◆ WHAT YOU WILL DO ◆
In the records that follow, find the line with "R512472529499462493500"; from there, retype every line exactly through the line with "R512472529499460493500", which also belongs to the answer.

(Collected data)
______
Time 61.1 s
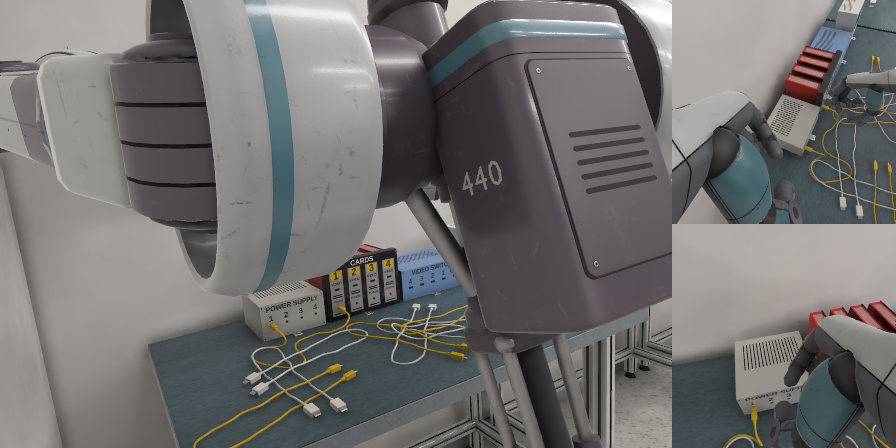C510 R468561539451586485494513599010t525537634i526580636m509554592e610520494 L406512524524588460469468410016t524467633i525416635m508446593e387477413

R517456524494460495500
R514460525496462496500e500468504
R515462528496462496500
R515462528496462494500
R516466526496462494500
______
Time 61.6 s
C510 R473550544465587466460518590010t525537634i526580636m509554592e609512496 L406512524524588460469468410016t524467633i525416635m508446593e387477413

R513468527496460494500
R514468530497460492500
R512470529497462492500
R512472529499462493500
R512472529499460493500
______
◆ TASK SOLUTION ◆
R512472529499462493500
R512472529499460493500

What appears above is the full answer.